The first is vital, something the Raiders have done well save a Week 9 win over Miami. The Raiders have to limit explosives and keep the ball in front of them, especially with the way Brady likes to play.
“The Patriots do a really good job of underneath coverage,” Norton said. “They have guys that catch and run really well. The backs, the tight ends, the matchups underneath, they catch and make people miss. They try to match up with your linebackers and safeties. They feel like their guys are pretty good. Tackling is something we’ve been really outstanding with all year but this last game against Miami we didn’t do so well and it kind of stands out, especially when it’s something we’ve taken a lot of pride in.
“I really feel like our emphasis and what we do well matches up well with that they try to do.”
There are some problem spots. One is limiting deep shots, something Brady has unleashed with startling efficiency. He’s 19-for47 for 410 yards and four touchdowns on passes of 20-plus yards, with speedsters Brandin Cooks and Phillip Dorsett able to haul them in. The Raiders have proven vulnerable to track-star receivers.
Impacting Brady is mandatory, but also difficult given his excellent pocket presence. He’s especially good at feeling pressure off the edge, where reigning defensive player of the year Khalil Mack typically lines up opposite Bruce Irvin.
Brady has proven vulnerable to interior pressure, which is why Mario Edwards Jr. will be an X-factor on passing downs. He has four sacks this season and needs to break free in the backfield to force difficult decisions or, at the very lest, disrupt New England’s timing.
Brady gets rid of the ball fast at times. Raiders rushers can’t get frustrated by that, especially Mack.
“If the quarterback is going to throw the ball in less than two seconds, it’s going to be tough to get there,” head coach Jack Del Rio said. “So when the quarterback is throwing the ball quick like that, we’ve got to tackle and have their punt team come out. They’ll get tired of punting or turning the ball over and they’ll sit and hold the ball a little bit and Khalil can get there. If they’re throwing the ball in two seconds or less, it’s going to be hard to get sacks.”

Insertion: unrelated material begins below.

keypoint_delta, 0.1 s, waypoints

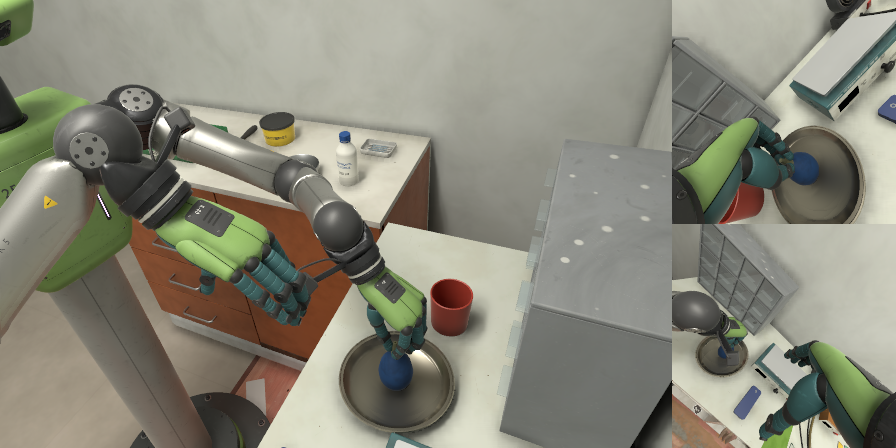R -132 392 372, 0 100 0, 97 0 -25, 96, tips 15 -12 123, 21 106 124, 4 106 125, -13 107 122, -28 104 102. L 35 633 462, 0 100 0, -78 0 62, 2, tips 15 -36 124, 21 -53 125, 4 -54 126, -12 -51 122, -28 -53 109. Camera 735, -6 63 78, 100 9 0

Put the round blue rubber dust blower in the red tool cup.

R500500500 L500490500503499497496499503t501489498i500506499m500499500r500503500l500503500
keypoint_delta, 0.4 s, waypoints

The Raiders only have 13 sacks this season, second worst in the NFL. Getting a few could swing a tight game. Norton’s Raiders believe they have a solid plan to mitigate somewhat the Patriots ferocious attack, that features versatile tight ends allowing them to do different things from one personnel package.
Don’t expect a shutout, or anything close. The Raiders understand that, but believe they can mitigate some damage.

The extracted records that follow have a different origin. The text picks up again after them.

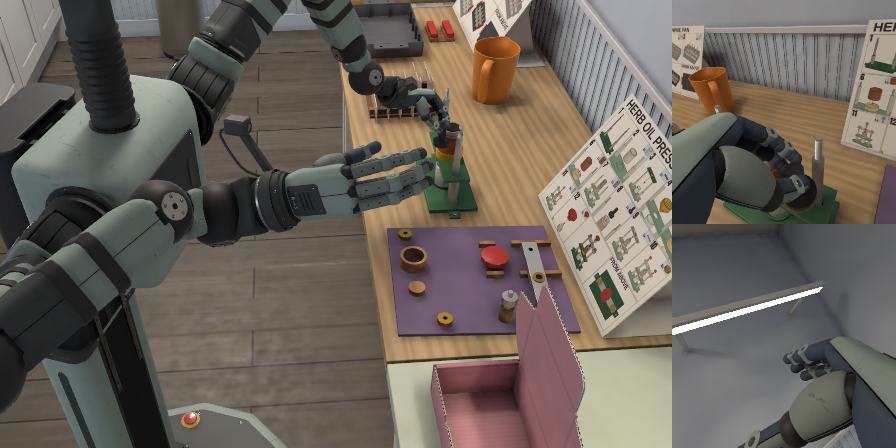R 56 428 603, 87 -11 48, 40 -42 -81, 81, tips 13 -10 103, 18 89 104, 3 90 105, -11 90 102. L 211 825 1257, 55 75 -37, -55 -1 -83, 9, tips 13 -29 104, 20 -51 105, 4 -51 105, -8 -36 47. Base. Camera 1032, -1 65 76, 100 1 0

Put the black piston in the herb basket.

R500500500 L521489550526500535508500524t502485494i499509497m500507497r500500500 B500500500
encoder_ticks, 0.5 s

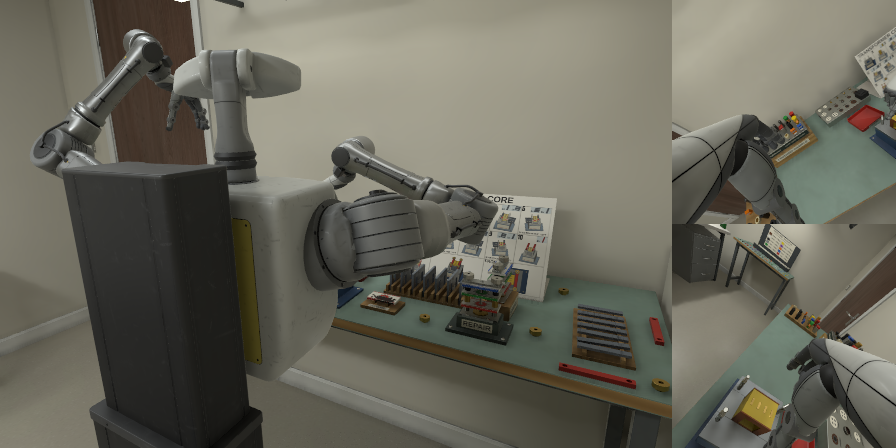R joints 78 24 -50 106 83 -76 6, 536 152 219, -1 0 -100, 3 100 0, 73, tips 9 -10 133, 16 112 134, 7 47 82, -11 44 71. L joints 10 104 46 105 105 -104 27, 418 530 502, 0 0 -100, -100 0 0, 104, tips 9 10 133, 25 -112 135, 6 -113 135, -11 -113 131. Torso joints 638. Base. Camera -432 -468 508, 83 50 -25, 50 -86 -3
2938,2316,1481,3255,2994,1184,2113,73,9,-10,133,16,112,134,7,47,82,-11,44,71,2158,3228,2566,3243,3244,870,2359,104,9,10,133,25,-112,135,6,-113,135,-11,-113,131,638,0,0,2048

“If you go back to the New England Patriots five, six, eight years ago they’re doing similar things,” Norton said. “They do what they do really well. They’re a fine-tuned machine. Everybody knows exactly what their role is. Guys know exactly what’s expected of them. Obviously the quarterback is the heart and soul and the one that makes that train run. Really, really good players that really understand what their role is and play well against leverage, run after catch, tough and they make plays.”